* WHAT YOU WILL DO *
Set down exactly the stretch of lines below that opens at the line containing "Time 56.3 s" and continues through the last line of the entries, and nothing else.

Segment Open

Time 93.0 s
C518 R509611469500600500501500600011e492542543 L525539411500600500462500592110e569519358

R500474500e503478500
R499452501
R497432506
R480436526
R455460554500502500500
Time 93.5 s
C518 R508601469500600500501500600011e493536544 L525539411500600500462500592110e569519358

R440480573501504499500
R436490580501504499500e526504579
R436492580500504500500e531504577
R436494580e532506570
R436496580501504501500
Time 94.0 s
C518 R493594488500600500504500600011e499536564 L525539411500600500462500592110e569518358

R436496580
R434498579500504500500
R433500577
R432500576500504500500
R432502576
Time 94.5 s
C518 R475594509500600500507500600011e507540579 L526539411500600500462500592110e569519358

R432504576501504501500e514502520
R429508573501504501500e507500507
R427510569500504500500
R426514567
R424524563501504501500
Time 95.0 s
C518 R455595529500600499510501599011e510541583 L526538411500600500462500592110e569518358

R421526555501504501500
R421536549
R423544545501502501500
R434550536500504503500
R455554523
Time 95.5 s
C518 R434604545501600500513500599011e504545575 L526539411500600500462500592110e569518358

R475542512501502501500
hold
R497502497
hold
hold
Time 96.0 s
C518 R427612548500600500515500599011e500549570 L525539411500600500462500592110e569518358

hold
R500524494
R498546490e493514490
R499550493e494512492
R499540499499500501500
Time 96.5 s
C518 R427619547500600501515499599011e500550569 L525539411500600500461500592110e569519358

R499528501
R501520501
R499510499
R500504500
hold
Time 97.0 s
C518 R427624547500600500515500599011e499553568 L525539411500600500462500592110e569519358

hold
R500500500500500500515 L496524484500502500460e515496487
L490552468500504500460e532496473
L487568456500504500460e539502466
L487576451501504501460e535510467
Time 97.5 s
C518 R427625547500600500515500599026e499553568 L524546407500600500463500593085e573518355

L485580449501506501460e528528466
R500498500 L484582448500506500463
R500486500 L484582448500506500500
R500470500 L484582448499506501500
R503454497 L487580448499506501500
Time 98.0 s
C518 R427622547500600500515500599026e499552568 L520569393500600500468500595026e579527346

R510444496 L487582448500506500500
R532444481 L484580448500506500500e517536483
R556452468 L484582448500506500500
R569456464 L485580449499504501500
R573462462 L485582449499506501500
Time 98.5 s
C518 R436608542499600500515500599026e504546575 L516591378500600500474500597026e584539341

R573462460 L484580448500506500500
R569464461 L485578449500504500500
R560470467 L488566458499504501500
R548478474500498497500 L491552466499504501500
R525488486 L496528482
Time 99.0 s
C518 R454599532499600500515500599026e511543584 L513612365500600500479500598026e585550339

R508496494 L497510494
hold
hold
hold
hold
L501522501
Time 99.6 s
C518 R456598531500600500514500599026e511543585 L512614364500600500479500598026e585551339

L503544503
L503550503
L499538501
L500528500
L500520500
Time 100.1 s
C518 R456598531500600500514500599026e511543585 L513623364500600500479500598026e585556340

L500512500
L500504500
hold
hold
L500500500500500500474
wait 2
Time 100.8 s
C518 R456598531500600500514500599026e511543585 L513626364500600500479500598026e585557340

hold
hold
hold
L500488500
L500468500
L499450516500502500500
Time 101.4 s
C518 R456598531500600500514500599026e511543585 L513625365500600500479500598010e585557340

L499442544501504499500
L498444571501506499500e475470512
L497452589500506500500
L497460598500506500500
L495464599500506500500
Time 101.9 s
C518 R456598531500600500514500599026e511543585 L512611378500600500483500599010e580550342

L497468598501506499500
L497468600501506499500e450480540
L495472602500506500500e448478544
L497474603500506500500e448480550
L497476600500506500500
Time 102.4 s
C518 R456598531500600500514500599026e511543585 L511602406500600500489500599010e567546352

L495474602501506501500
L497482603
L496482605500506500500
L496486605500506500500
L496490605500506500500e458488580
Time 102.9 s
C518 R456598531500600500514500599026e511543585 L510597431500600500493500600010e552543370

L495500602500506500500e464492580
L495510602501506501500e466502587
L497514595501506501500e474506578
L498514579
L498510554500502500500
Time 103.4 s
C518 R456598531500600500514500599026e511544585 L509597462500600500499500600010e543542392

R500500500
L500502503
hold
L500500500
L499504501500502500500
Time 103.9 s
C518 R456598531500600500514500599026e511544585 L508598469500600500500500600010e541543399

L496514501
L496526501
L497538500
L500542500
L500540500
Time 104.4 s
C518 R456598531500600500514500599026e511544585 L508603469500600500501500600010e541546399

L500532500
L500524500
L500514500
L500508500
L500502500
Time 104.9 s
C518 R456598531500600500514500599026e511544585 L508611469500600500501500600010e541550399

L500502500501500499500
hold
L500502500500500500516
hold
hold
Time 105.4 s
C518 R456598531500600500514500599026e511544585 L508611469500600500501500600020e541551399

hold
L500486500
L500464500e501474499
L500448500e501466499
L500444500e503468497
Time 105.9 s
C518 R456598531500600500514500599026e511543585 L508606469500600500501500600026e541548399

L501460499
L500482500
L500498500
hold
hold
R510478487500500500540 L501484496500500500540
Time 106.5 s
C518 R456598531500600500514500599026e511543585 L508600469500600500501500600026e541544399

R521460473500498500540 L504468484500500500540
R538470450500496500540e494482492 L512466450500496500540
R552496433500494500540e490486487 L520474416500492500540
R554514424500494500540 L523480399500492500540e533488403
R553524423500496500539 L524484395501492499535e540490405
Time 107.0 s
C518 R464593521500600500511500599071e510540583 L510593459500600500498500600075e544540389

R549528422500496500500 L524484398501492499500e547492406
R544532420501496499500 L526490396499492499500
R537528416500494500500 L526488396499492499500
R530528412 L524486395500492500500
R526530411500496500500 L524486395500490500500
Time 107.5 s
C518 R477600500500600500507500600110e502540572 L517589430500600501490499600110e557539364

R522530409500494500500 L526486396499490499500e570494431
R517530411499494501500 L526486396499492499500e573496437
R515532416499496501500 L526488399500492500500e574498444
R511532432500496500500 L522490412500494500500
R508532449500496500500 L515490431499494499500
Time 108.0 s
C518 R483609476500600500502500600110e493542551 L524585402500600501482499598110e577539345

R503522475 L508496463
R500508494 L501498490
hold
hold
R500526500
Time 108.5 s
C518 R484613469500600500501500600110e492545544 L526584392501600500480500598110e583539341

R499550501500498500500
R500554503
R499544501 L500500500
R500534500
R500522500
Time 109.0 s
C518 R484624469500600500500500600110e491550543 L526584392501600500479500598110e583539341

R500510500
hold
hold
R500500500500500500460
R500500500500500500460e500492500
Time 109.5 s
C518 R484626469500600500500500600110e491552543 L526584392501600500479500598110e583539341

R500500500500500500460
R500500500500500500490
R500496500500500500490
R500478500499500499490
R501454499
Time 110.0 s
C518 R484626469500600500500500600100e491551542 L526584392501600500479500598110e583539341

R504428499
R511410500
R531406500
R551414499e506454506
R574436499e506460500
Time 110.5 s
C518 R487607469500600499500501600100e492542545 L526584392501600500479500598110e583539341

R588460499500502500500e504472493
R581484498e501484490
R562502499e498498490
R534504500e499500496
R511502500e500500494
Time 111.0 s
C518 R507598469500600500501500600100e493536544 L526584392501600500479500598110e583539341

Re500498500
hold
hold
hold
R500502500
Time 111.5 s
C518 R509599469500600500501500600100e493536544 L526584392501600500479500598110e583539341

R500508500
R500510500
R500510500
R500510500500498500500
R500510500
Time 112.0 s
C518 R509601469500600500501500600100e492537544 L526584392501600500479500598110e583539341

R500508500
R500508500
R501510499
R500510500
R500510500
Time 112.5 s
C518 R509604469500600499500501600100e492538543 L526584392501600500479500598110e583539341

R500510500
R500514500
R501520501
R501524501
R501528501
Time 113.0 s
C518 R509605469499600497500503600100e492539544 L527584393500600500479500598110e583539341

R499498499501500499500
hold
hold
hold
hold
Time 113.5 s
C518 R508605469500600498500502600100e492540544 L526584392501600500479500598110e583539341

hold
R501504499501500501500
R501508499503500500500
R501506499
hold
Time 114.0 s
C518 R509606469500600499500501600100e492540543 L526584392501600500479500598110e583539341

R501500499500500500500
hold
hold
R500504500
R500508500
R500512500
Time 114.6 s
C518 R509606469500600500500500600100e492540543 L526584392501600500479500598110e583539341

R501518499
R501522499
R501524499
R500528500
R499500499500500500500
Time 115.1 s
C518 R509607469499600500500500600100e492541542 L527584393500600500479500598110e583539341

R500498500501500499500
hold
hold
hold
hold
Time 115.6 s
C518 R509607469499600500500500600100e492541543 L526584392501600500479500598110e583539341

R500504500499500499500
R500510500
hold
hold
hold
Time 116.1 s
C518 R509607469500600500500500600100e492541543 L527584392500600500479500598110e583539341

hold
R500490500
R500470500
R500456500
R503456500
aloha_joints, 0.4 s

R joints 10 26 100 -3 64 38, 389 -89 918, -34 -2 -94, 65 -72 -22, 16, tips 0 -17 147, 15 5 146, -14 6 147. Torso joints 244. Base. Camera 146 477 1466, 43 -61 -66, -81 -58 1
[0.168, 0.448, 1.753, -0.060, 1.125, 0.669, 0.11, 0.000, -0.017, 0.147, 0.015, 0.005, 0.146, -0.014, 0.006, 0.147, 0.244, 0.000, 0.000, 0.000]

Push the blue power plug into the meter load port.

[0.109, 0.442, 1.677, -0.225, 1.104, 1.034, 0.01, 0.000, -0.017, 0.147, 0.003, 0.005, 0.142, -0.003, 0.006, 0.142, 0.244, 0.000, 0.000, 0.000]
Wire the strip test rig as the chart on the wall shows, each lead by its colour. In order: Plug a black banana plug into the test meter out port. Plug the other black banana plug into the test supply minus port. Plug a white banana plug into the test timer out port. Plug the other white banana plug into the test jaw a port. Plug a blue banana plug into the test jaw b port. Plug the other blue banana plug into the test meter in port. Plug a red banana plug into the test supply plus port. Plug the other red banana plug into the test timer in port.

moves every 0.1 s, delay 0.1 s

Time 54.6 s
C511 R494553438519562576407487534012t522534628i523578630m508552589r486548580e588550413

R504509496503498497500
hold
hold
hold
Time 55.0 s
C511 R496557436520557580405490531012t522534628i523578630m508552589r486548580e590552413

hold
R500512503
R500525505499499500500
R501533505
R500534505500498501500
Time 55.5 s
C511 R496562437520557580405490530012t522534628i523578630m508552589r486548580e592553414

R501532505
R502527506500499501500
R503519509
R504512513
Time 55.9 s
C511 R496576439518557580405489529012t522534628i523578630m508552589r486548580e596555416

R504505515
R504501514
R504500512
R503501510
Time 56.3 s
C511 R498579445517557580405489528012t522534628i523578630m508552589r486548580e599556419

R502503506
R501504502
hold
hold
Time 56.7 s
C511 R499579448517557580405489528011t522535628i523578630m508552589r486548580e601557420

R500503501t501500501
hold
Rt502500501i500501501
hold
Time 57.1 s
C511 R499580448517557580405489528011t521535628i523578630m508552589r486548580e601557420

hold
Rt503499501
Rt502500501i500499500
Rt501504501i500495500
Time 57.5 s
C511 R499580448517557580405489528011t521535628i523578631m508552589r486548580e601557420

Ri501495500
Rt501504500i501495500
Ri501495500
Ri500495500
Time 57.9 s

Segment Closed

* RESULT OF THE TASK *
Time 56.3 s
C511 R498579445517557580405489528012t522534628i523578630m508552589r486548580e599556419

R502503506
R501504502
hold
hold
Time 56.7 s
C511 R499579448517557580405489528011t522535628i523578630m508552589r486548580e601557420

R500503501t501500501
hold
Rt502500501i500501501
hold
Time 57.1 s
C511 R499580448517557580405489528011t521535628i523578630m508552589r486548580e601557420

hold
Rt503499501
Rt502500501i500499500
Rt501504501i500495500
Time 57.5 s
C511 R499580448517557580405489528011t521535628i523578631m508552589r486548580e601557420

Ri501495500
Rt501504500i501495500
Ri501495500
Ri500495500
Time 57.9 s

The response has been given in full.